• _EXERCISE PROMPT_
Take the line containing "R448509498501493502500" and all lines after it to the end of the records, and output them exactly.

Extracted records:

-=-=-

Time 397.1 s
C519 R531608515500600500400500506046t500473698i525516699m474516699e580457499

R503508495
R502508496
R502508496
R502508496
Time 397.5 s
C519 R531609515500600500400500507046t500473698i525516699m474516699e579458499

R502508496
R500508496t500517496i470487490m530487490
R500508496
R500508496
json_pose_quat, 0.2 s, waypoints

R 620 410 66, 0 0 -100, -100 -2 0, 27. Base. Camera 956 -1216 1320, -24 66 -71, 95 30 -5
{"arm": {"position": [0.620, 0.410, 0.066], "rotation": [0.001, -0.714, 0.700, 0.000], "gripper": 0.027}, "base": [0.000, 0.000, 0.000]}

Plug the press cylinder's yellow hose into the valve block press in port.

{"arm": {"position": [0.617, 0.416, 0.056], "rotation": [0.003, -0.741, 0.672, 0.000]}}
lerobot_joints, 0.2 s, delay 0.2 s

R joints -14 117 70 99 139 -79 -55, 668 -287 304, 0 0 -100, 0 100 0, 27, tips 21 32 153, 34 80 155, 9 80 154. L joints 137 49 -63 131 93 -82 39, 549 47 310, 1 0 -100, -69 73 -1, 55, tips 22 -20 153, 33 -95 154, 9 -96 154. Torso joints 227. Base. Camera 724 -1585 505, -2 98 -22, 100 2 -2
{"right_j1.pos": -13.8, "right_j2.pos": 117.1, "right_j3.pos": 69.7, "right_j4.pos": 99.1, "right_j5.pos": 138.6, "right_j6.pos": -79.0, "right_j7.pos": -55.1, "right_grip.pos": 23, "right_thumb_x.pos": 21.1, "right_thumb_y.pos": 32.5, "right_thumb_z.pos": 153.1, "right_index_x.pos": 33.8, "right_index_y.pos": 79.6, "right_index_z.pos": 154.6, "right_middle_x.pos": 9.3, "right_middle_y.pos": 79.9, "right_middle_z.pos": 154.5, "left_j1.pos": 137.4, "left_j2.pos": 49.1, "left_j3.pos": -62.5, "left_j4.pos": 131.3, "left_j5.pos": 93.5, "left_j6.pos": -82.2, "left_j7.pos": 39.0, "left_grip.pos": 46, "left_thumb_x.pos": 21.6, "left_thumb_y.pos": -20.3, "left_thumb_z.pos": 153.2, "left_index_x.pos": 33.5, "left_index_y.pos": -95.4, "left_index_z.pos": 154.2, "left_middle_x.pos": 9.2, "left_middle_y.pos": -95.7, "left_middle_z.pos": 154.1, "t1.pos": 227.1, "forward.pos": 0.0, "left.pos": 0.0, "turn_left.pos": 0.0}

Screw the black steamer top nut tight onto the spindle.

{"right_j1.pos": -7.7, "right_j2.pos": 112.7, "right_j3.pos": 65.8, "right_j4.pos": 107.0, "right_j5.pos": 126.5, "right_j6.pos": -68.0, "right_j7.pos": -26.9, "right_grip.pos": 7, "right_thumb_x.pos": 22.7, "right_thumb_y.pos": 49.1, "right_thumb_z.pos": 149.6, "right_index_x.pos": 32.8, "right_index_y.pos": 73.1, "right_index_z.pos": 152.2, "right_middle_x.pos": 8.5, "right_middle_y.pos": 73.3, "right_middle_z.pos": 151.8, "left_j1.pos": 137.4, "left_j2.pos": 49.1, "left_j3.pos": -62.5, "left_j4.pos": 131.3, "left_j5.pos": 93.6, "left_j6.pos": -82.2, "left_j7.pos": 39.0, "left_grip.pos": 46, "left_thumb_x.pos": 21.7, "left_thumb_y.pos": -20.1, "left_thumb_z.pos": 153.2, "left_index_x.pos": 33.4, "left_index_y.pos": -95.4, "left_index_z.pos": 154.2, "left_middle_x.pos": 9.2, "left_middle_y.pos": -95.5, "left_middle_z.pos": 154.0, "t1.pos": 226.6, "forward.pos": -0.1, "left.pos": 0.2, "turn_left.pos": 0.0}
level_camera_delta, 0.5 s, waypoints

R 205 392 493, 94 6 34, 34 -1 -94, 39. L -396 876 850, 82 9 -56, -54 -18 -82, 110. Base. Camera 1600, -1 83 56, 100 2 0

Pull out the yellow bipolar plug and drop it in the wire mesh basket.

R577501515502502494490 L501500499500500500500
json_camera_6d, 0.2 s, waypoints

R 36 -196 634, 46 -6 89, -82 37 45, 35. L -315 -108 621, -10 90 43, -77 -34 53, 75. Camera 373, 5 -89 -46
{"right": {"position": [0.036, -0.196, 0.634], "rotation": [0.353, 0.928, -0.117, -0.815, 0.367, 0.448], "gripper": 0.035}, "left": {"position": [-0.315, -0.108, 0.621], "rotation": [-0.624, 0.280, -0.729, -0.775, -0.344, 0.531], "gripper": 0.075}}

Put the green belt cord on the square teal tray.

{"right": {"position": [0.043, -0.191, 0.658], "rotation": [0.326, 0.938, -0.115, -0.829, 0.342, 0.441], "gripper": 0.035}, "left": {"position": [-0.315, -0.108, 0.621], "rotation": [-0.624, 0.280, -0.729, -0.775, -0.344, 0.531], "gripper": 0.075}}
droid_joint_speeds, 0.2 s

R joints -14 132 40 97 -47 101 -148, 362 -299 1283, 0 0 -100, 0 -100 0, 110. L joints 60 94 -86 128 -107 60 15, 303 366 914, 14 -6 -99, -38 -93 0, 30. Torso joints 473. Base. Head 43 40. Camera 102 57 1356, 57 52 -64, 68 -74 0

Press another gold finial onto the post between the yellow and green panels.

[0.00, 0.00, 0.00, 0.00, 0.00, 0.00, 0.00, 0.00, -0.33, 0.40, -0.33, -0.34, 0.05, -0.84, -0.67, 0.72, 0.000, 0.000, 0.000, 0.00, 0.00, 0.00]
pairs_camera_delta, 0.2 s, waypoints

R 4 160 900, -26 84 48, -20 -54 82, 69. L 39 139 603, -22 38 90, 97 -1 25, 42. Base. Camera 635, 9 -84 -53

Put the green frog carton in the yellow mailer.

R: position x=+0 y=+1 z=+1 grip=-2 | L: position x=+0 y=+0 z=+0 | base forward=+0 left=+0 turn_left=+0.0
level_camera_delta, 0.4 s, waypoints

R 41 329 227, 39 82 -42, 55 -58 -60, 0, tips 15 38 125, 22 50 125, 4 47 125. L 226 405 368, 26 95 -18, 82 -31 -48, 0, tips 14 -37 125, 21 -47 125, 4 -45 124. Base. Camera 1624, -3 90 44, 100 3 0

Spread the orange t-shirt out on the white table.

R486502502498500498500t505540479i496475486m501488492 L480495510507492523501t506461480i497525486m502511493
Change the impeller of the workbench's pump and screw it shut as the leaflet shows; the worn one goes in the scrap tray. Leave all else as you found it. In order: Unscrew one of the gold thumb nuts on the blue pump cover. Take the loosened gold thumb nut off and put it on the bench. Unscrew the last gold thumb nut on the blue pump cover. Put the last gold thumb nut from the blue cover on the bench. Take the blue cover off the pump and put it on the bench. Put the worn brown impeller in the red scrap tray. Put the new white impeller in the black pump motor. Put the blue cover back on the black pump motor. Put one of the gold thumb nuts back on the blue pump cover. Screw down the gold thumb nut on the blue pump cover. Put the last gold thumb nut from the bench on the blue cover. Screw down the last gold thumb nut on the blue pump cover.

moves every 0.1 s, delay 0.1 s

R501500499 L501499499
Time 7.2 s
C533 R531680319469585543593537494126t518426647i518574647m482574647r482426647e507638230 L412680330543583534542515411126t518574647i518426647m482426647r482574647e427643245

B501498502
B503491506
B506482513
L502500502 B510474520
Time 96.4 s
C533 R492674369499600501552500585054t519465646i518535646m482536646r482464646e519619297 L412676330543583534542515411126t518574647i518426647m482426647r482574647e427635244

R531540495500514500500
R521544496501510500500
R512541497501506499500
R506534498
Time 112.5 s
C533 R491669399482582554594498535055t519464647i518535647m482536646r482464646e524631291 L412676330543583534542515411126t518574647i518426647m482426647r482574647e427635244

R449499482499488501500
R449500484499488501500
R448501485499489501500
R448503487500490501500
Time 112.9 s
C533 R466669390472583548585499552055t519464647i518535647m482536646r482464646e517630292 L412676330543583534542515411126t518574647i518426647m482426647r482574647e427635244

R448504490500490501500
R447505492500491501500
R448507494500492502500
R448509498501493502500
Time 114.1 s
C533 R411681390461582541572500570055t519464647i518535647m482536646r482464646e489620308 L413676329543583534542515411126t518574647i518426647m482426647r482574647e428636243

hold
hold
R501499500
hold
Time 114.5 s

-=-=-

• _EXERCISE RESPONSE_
R448509498501493502500
Time 114.1 s
C533 R411681390461582541572500570055t519464647i518535647m482536646r482464646e489620308 L413676329543583534542515411126t518574647i518426647m482426647r482574647e428636243

hold
hold
R501499500
hold
Time 114.5 s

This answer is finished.